What does resonate with me is getting into the muck of life – or as Stephen Jenkinson terms it so beautifully, the dark church of what’s so. Life is created in the darkness of the womb and the depths of the composted forest floor and the oceans. Our natural world has evolved to offer an abundance of beauty and nutrition while spending half the time in light and half in the dark. And yet, it’s almost universally accepted that light is good and dark is bad. How can that be when the dark is so essential to the circle of life?

These days, I find myself disinterested in those who say that they have it all figured out and have the answers for happiness and contentment. And while my mystical bent has me appreciate the illusory nature of time, space and the physical world, I am an embodied being.

I find myself interested in conversations about how human beings in 2019 navigate the ‘this and that’ ness of our daily lives.

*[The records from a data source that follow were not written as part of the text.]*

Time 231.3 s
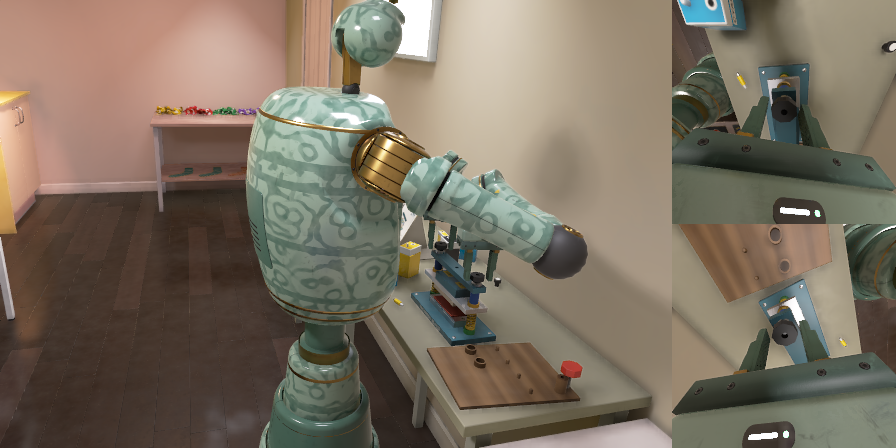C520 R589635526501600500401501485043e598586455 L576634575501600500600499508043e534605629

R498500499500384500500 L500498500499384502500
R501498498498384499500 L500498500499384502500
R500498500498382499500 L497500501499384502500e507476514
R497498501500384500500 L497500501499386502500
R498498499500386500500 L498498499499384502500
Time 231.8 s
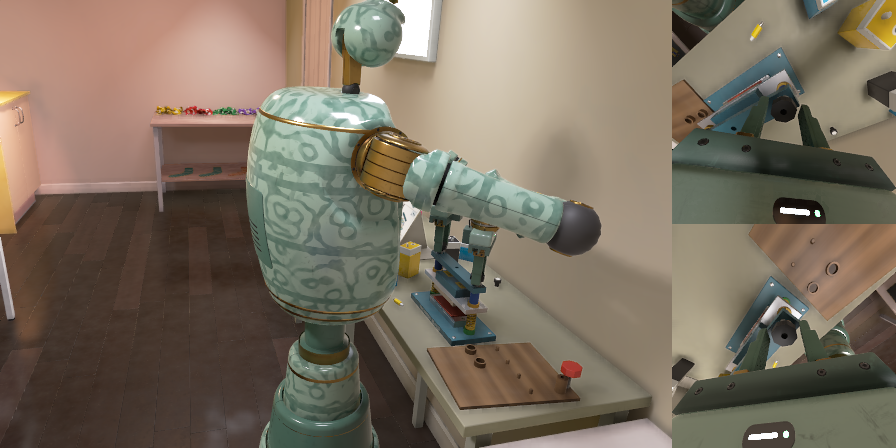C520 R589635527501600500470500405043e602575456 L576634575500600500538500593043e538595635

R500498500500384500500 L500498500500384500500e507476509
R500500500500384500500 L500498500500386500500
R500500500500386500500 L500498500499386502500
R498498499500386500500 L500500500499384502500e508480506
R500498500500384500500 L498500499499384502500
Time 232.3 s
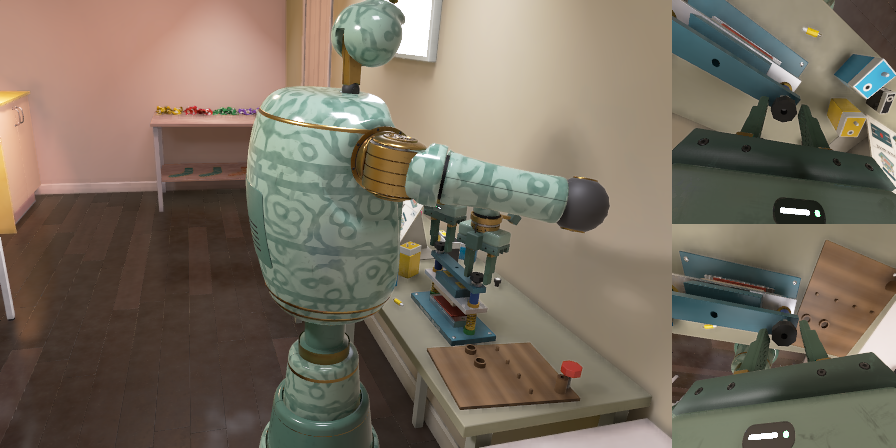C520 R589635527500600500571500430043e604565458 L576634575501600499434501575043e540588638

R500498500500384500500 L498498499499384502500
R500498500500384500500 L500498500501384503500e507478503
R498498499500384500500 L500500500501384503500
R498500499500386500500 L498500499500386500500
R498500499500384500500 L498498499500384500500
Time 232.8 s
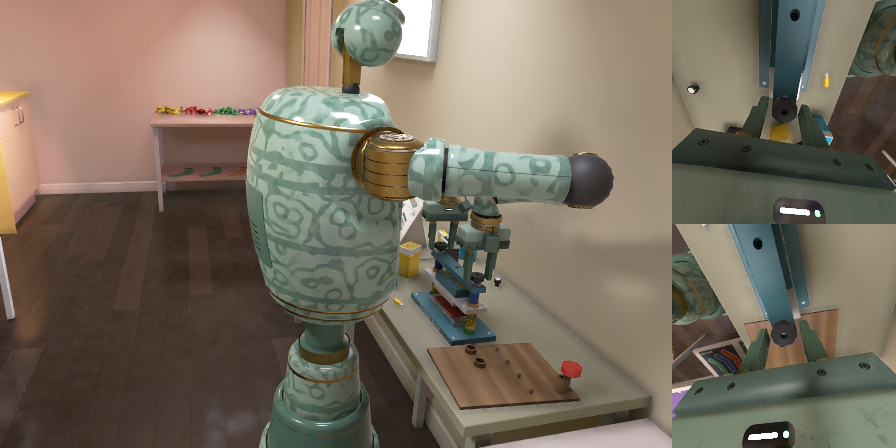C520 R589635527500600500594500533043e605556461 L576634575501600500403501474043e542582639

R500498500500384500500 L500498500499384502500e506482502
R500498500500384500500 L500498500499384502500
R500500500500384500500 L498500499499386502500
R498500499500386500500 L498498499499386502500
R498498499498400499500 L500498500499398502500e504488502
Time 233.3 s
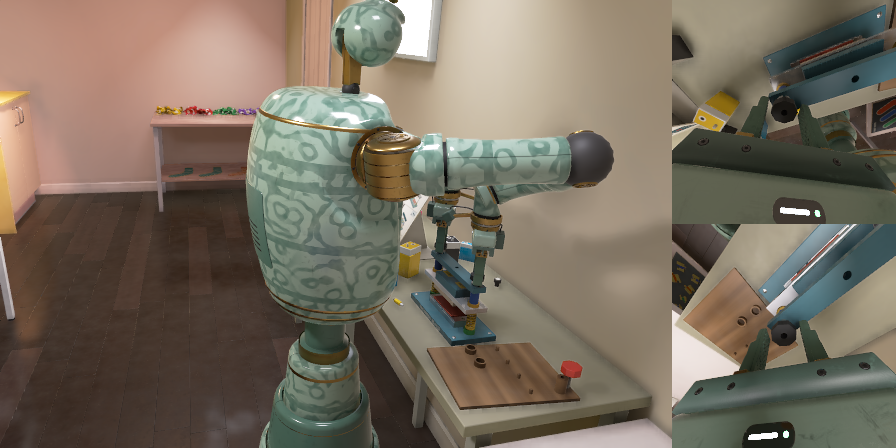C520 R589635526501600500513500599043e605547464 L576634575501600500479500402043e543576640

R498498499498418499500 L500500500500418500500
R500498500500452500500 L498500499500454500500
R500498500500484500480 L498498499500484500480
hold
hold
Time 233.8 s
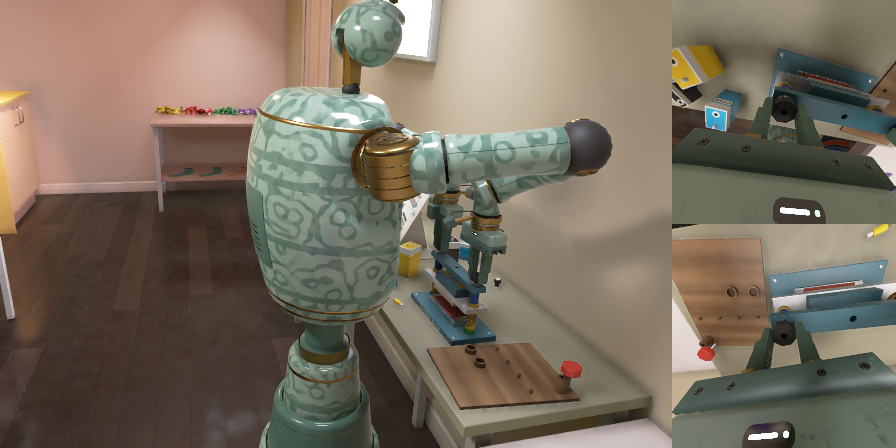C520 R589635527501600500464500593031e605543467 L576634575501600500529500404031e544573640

  • The deep yearning for creating beauty and peace through my daily life AND the need to pay my mortgage.
  • My desire for honoring the sacredness of nature AND my need to drive a car because the public transportation infrastructure is so weak.
  • The desire to aid the disenfranchised of the world AND the need to fulfill the dictates of funders.
  • My love of cheese AND the limited availability of ethically produced dairy products.
  • My urge to just go hiking and live in the woods AND my sense of obligation to future generations to be a voice to protect the woods and the waters.
  • The preciousness of life AND the hundreds of ants building a nest in my basement.

It seems like there are dozens of times a day when I feel the little tug of this-and-that-ness between what my heart and body yearns for and what’s necessary to be effective or just get along in this world.

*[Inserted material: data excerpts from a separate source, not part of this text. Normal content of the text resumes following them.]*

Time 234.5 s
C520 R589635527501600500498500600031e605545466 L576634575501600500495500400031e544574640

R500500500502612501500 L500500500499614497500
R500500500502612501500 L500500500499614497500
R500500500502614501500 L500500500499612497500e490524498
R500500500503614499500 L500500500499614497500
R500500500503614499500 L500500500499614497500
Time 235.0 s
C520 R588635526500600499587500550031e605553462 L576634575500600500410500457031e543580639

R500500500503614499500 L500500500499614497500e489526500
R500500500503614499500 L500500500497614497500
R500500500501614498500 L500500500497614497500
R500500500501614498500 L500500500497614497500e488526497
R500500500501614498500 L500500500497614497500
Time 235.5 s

But what if the future is more beautiful than the past and the torrent of feelings that rise up in me are as heaven-sent as the beauty that came through that fiddle and bow? And for the symphony of life to emerge, I can play and dance with the dark emotions and allow them to fuel my movements as we weave world? And I can honor the reality of the daily conundrums and know that some days we inch forward and some days we inch back. Some days I weave with the dark thread, some days with the light – and the full tapestry is yet to be seen. What if.

And now, life’s current big question. What to do about the darned mosquito that’s pecking at me while I write?